Let me give you an example. We conduct research and do outreach to rural grocery stores, which are largely small town independent stores in communities under 2,500. When COVID hit, we immediately began receiving calls from stores with urgent needs for personal protective supplies (hand sanitizer), information about what they could substitute for sterilizing their stores, and how they could conduct business during the move towards shutting down. We developed a fact sheet for grocers in less than two weeks of the governor’s emergency declaration in March 2020. We both loaded it immediately onto the University Digital Conservancy (UDC) and sent hard copies to all 250 small town grocery stores in Minnesota. You can still see the Tips for Small Town Stores: Curbside Pickup and Delivery Model at the UDC.

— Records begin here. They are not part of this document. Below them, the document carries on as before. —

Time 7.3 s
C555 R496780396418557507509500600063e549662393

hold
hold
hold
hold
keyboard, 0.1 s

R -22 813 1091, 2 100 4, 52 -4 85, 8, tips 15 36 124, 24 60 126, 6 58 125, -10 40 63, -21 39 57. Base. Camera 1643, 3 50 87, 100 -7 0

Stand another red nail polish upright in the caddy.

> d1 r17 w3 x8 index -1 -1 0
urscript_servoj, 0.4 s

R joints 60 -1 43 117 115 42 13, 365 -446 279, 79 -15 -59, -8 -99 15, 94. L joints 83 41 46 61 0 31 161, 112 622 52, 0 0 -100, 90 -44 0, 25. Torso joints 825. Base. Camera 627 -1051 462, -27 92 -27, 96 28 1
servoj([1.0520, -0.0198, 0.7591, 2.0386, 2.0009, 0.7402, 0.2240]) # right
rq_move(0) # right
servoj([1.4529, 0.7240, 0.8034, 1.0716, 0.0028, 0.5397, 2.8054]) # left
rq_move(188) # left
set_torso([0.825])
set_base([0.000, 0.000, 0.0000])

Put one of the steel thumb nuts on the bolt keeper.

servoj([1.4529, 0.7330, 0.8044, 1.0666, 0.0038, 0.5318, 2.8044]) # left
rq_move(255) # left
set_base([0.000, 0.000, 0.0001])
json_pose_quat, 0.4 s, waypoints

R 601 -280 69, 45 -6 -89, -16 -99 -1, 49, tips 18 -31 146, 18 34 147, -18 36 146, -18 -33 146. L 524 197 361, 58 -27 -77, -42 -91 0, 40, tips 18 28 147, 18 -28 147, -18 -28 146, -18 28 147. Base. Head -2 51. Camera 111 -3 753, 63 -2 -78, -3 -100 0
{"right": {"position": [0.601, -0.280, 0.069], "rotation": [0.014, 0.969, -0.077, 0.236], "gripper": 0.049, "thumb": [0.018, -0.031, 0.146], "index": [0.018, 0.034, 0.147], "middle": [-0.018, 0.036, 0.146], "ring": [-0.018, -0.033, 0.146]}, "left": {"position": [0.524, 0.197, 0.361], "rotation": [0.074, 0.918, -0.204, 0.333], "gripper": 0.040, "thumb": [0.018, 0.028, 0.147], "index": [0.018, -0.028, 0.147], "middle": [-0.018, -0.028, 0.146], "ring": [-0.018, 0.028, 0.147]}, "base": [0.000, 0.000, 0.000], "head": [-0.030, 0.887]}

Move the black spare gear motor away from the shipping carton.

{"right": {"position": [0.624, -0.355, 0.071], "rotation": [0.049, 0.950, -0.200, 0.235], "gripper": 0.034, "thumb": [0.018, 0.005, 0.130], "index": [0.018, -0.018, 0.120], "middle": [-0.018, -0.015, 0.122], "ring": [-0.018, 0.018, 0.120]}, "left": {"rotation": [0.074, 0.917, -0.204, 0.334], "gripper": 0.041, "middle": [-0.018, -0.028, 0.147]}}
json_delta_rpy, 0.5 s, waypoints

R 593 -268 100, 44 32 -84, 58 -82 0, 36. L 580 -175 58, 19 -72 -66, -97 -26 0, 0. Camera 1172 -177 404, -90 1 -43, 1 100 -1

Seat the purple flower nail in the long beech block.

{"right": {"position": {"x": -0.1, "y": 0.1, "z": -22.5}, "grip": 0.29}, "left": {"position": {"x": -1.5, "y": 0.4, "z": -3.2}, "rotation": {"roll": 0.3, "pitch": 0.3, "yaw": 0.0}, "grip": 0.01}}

You might ask yourself how having small town stores pivot in the face of a disruption, like a pandemic, is either justice- or climate-related. In terms of justice, these small, independent stores do not have the resources that allow them to compete online with big box stores nor have access to the associations that advocate for larger retailers. At the same time they serve as important front line access to the broad array of healthy foods needed for small, remote and underserved communities. Having these grocery ‘assets’ in place throughout Minnesota, provides resilience and diversity in the food supply chain. It was critical that these grocers had the resources to keep their doors open. Further, by keeping these stores open, there is less need for transportation to more distant regional centers. A win-win-win for consumers, Main Streets, the environment, and food supply.

What experience(s) led you to submitting your publications to the University Digital Conservancy?

The University Digital Conservancy is the University of Minnesota Regional Sustainable Development Partnerships’ (U of M RSDP’s) front line repository for our work with communities, students, faculty, and staff. We publish nearly all of our fact sheets, white papers, graduate student research findings, and our research publications in the UDC. As a part of U of M Extension, we are a community-engaged unit and our audience is often community members. U of M RSDPs depend upon UDC and Open Access to fulfill our mission to advance sustainable development through community-University partnerships. We are grateful for the security and the platform offered by the University of Minnesota Libraries in helping us reach out to all Minnesotans and beyond.  

What would you tell other researchers to encourage them to publish OA?

The UDC is an excellent place for applied research and outreach information and materials to be published. Make sure you understand the parameters—for example, once published it stays published!  We have found the UDC invaluable to our work, providing public access to our research, fact sheets, and graduate student project reports. Having the security of stable URLs in perpetuity is an amazing asset that we have as faculty and staff at the University of Minnesota. The U of M RSDP depend upon the UDC as a pillar in our communications and outreach efforts.

Have you been contacted by someone who read your article and wanted to collaborate?

I have absolutely been contacted by people reading a UDC article and wanting to collaborate. Another example from COVID was our effort to produce a 14-Day Meal Kit that could be put together at rural grocery stores and used in the community if someone was exposed to or contracted COVID. In mid-March 2020, we published the COVID-19/Emergency 14-Day Meal Kit for Rural Grocery Stores and before the end of March we had over 3,600 downloads from around the world. The publication on UDC led to contact by the media and the Meal Kit was featured on a variety of news platforms and I was contacted by other universities and even community groups to use the Meal Kit. I was happy to collaborate with a nonprofit that translated the kit for people with vegan diets. To date, that publication has been downloaded over 10,500 times.